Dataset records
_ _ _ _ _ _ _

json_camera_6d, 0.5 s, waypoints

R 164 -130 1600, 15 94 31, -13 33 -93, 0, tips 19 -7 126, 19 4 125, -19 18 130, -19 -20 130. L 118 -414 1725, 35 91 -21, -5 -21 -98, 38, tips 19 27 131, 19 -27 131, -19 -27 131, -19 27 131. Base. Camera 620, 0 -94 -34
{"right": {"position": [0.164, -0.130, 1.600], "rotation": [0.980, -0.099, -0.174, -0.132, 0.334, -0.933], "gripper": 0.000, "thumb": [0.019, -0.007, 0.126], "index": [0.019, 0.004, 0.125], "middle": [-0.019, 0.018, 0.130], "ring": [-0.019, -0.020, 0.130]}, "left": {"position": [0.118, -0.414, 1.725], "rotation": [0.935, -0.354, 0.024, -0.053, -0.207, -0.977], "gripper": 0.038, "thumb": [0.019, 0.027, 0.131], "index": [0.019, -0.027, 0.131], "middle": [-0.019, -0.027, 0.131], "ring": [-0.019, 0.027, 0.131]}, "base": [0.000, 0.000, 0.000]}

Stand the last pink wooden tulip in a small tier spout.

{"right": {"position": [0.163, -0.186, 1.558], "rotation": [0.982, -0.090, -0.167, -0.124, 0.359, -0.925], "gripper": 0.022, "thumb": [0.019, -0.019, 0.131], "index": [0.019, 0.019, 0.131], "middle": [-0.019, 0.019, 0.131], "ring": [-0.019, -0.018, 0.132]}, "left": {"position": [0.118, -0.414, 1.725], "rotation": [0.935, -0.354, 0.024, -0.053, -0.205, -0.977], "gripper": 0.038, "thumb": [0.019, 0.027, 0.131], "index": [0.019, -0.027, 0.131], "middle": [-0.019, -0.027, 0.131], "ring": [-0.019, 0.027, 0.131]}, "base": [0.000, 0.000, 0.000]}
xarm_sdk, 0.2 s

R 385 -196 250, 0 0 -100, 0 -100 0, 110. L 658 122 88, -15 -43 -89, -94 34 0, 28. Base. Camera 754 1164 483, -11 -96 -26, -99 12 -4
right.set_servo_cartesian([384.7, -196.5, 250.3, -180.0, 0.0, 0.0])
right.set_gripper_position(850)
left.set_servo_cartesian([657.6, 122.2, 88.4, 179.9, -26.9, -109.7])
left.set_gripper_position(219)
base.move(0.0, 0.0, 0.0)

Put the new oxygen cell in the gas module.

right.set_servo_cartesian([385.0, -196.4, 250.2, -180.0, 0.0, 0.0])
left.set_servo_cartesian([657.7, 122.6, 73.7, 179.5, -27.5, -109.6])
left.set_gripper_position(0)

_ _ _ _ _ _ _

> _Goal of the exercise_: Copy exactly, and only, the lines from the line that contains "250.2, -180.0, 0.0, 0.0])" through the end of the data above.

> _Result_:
right.set_servo_cartesian([385.0, -196.4, 250.2, -180.0, 0.0, 0.0])
left.set_servo_cartesian([657.7, 122.6, 73.7, 179.5, -27.5, -109.6])
left.set_gripper_position(0)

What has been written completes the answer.